Thomas Perle wurde 1987 in Rumänien geboren. 1991 emigrierte er
mit seiner Familie nach Deutschland, wo er dreisprachig aufwuchs und
2007 maturierte, bevor er anschließend für eine Spielzeit als Volontär
im Bereich Regie und Dramaturgie am Staatstheater Nürnberg tätig
war. Seit 2008 lebt er in Wien und war als Dramaturgiehospitant
am Volkstheater und als Regieassistent am Schauspielhaus engagiert.

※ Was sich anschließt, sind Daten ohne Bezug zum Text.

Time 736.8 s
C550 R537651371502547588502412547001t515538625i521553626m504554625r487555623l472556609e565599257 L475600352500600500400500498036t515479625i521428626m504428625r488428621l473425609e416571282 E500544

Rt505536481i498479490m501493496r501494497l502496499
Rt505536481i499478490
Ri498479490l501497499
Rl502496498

Er studierte Theater-, Film- und Medienwissenschaften und schloss
2015 mit Diplom ab. 2013 erhielt er für seinen Kurzprosatext „wir
gingen weil alle gingen“ den exil-Literaturpreis und war 2014 im
Rahmen der Nachwuchsautorenförderung des ORF III-Buchmagazins
erLesen als Writer in Residence im LOISIUM winee&spa. Seit Februar
2015 ist er Mitglied des Autorentheaterlabors Wiener Wortstätten
und erhielt das Startstipendium für Literatur 2015 des österreichi¬
schen Bundeskanzleramts. Im Oktober 2015 wurde sein Kurzdrama
„europas töchter“ unter seiner Regie bei Mimamusch — Festival für
Kurztheater uraufgeführt. Im Herbst 2016 erscheint sein Debütroman
„wir gingen weil alle gingen“ im Verlag edition exil.